Text: Artificial Intelligence: A Modern Approach, Second Edition, (Prentice-Hall, ISBN 0-13-790395-2)
Authors: Stuart Russell and Peter Norvig
This is a combined senior-level and graduate course in artificial intelligence (AI), a computational study of intelligent behavior. The focus will be on intelligent agents, which could be software agents or robots. How agents decide what to do, and how they learn from experience in the world, will be covered.
COSC 3020.
I. AGENTS:
Introduction to AI (Chapter 1)
Agents (Chapter 2)
Robots (25.1-25.2)
Multiple Agents
II. MACHINE LEARNING FOR AGENTS:
Reinforcement learning (Read 21.3, but since we are jumping ahead, don't worry if you don't understand it all. The lecture should clarify the material.)
III. DISCUSSION OF TERM PROJECT TOPICS
IV. AGENT EVALUATION, PART I:
Background: Probability (13.1-13.5)
Experimental methodology
V. SEARCH:
Search (3.1-3.3)
Uninformed search (3.4-3.7)
Informed (heuristic) search (4.1-4.2)
Hill climbing; Stochastic search (Simulated annealing, genetic algorithms) (4.3-4.6)
VI. APPLICATIONS OF SEARCH:
Intro to planning.
Intro to games.
VII. STOCHASTIC MODELS:
Background: Conditional probability (13.1-13.8)
Bayesian (belief) networks (Chapter 14)
VIII. NEURAL MODELS:
Neural networks and perceptrons (20.5, but we will not cover neural network learning)
IX. AGENT EVALUATION, PART II:
Statistical significance tests
X. IF THERE IS TIME REMAINING, WE WILL DISCUSS INTERESTING TOPICS ON AI
For students who are interested in studying more about robotic and software agents, Dr. Spears also teaches another course on this topic: Modern Robots and Softbots, course syllabus.
For students who are interested in studying more about machine learning, Dr. Spears teaches a course on this topic: Machine Learning course syllabus.
One term project is required, to be done as part of a team. You need to start as early as possible and work steadily on it all semester in order to finish in time.
Term project proposals: due date TBD.
Final term project presentations and demos: due date TBD. A final writeup of the project is required. A sample writeup is a handout.

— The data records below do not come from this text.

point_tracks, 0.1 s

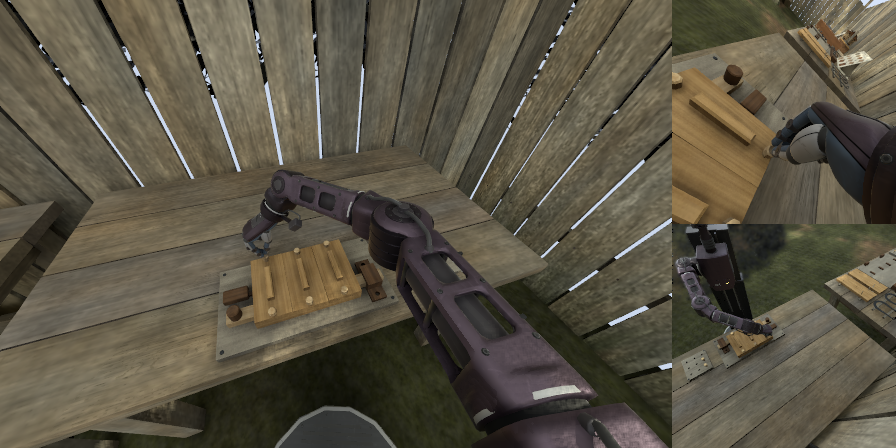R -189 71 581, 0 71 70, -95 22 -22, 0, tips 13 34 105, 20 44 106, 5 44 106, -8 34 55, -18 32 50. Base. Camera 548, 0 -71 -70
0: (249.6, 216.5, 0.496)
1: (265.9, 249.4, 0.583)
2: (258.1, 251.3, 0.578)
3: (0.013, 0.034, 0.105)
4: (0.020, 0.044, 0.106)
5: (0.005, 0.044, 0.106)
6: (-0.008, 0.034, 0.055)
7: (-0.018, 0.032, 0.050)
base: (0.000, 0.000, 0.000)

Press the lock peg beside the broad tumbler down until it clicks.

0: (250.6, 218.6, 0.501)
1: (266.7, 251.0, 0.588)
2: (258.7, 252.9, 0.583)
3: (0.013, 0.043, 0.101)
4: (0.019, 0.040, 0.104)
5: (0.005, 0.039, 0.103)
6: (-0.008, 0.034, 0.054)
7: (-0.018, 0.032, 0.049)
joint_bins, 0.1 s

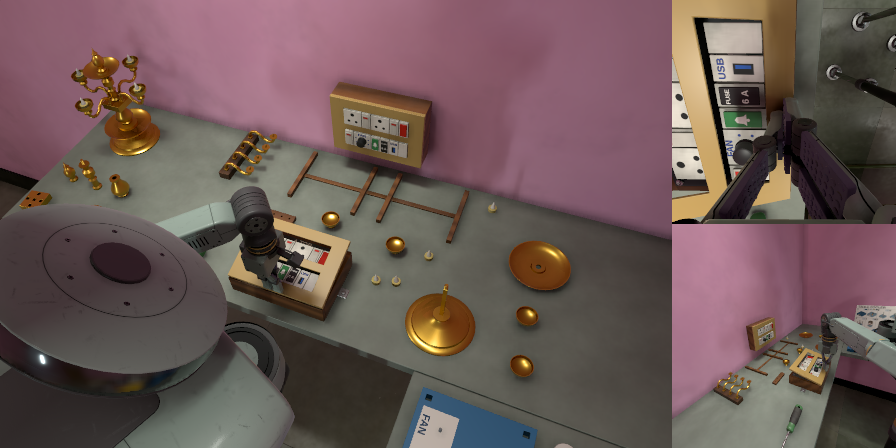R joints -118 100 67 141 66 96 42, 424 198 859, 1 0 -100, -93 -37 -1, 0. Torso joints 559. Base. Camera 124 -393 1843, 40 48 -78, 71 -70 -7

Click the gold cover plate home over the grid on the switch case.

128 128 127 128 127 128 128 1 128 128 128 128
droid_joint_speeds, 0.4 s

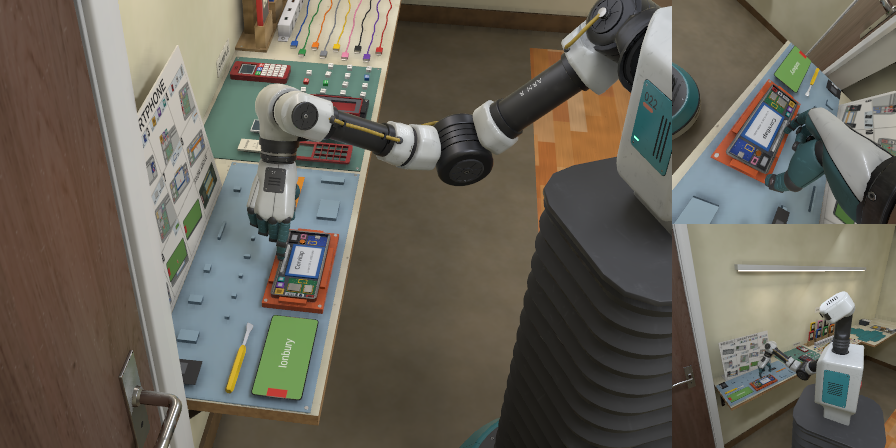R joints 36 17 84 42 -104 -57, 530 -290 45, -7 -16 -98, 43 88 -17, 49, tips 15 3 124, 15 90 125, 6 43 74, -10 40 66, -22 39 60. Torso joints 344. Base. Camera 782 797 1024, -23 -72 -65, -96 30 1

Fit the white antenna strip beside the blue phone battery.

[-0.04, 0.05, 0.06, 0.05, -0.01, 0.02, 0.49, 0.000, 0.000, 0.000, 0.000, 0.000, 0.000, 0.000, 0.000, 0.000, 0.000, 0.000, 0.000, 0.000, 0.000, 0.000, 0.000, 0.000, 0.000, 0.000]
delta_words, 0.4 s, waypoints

There will be multiple written and programming homework assignments, to be done individually. Late homework will lose 20% credit each class period it is late.
There will be a midterm and a final exam.
The various required work in this class will be counted towards your final grade as follows:
Term project - 35%
Written homework - 20%
Midterm exam - 20%
Final exam - 25%
Grading will be on a curve. Work is due at the beginning of class, and late work is accepted for a few days, or until a solution is distributed, at a substantial reduction in credit (see above). Returned work should be kept for verification of records.
The professor reserves the right to alter the grading scheme or to take extenuating circumstances into account when assigning grades. Discussion of the course material among students is encouraged, although students are expected to write up their own assignments and programs. Copying code, homework solutions, or exam material from any source at all (unless explicitly permitted by the instructor) will most likely result in failing the course. Academic dishonesty will be treated in accordance with the strictest university standards. Students are urged to read University regulation 803 , section 3 defines academic dishonesty.